Background: There is a risk of drug sorption into an intravenous administration set composed of polyvinyl chloride (PVC), polyurethane (PU), or polyolefin (PO). This has implications on the dose of the active ingredient the patient receives, and thus therapeutic success. This study aimed to determine the plasma concentration of nitroglycerin and the effect of nitroglycerin on patients based on the composition of the administration set.
Methods: Using a randomized, open-labeled, 3 × 3 crossover method, 9 volunteers were assigned to 3 groups. In period I, nitroglycerin (100 μg/mL) was infused via a PVC- (group A), PU- (group B), or PO-based (group C) administration set. In period II, PU- (group A), PO- (group B), and PVC-based (group C) administration sets were used, and in period III, PO- (group A), PVC- (group B), and PU-based (group C) administration sets were used. The rate of drug administration in all periods was 12 mL/hour for 30 minutes using an infusion pump. Blood samples were collected, and the plasma concentrations of nitroglycerin were analyzed using validated high-performance liquid chromatography coupled with tandem mass spectrometry. Blood pressure was determined using a sphygmomanometer applied to the other upper arm at an interval of 5 minutes.

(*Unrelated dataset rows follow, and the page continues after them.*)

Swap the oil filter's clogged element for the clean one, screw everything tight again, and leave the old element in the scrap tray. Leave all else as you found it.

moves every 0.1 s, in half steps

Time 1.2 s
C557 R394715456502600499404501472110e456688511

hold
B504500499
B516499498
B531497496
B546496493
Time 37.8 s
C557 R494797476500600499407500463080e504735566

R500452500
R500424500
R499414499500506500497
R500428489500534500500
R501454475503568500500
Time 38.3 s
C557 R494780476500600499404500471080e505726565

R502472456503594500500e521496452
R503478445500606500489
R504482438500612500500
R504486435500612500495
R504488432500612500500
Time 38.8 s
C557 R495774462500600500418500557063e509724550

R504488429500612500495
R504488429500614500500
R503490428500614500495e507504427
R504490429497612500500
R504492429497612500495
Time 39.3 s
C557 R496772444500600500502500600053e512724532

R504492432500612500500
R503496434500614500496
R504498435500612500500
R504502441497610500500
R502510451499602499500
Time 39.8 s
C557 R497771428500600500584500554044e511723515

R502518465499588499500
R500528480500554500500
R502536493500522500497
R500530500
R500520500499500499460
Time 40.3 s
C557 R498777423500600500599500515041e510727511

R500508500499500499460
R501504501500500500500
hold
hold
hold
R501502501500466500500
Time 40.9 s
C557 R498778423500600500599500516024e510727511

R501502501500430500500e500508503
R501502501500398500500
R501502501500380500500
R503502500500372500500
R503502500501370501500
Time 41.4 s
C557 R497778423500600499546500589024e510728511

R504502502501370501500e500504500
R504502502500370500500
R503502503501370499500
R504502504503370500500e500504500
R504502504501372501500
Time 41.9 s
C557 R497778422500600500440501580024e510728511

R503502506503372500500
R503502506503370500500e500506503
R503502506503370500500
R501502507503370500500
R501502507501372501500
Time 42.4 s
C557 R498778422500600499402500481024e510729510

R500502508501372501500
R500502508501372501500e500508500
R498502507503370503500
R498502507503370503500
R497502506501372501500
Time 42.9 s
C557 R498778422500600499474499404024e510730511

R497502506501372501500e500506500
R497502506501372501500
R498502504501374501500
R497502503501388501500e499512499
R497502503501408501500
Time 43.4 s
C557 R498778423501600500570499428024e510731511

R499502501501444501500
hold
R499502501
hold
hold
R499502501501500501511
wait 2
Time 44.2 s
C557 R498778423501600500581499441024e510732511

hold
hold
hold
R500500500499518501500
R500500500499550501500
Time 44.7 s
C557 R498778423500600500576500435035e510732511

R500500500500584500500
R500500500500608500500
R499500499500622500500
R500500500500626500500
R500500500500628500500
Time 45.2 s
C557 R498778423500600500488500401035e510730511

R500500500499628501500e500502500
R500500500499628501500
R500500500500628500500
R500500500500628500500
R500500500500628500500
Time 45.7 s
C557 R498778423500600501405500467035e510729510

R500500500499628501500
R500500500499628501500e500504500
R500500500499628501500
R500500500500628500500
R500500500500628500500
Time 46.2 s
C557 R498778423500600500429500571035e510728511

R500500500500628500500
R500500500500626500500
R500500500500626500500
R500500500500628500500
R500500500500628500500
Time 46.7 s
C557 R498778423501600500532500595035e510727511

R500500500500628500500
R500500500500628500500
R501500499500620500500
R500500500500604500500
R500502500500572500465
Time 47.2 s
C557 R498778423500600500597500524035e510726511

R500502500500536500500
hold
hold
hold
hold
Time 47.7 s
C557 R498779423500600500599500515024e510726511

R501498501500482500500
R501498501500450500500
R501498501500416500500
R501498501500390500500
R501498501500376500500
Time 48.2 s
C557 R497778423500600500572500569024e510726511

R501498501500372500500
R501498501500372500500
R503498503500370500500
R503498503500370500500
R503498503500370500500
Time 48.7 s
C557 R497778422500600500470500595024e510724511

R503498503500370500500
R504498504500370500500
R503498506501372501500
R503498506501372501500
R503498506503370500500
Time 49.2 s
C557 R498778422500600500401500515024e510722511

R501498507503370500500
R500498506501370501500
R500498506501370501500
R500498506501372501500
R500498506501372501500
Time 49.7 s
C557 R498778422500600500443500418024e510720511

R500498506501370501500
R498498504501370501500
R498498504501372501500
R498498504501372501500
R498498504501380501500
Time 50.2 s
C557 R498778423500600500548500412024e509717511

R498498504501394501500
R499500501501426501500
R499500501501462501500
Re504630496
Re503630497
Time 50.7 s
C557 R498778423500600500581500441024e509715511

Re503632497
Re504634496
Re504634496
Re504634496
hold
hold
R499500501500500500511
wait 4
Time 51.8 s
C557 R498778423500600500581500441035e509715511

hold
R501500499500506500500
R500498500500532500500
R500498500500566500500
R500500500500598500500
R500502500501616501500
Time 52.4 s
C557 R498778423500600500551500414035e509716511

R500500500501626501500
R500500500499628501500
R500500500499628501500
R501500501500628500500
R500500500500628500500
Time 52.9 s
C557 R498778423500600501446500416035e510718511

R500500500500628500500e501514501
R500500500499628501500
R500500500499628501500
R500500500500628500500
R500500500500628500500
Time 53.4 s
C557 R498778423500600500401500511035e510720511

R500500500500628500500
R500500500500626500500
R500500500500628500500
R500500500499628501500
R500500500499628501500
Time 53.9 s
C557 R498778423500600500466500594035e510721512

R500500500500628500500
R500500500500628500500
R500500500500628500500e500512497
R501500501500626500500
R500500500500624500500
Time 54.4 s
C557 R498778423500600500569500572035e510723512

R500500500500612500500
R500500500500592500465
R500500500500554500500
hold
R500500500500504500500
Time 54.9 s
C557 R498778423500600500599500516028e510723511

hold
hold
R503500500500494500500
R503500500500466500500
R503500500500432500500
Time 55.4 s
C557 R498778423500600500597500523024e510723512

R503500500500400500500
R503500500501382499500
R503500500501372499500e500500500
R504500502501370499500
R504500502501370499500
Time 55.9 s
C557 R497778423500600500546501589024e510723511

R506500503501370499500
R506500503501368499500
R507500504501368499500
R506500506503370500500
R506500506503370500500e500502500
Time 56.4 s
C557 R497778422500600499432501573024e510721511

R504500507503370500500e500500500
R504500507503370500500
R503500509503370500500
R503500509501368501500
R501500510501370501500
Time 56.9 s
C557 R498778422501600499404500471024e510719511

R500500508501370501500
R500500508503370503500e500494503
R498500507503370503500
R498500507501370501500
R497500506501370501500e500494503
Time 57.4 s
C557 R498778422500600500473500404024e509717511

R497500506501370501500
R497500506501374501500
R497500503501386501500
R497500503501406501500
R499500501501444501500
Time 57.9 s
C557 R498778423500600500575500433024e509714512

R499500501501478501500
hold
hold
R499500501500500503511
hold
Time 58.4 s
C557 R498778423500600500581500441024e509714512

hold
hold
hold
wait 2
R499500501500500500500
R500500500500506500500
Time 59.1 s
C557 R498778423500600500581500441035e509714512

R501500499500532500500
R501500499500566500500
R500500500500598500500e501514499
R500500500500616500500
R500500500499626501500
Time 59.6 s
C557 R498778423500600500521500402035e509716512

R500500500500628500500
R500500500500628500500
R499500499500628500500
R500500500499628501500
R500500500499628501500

Results: We observed that the mean plasma concentration of nitroglycerin over time when administered using a PO-based tube was higher than that when using a PU- or PVC-based tube. When the percent change of the mean arterial pressure from baseline at each time point was compared among groups, there were statistically significant differences between PU and PO or PVC at most points during nitroglycerin infusion.
Conclusion: Our results showed higher nitroglycerin plasma concentration and lower arterial pressure when a PO-based administration set was used than when a PVC- or PU-based administration set was used. PO-based administration sets may be more appropriate for nitroglycerin administration compared to those composed of PVC or PU.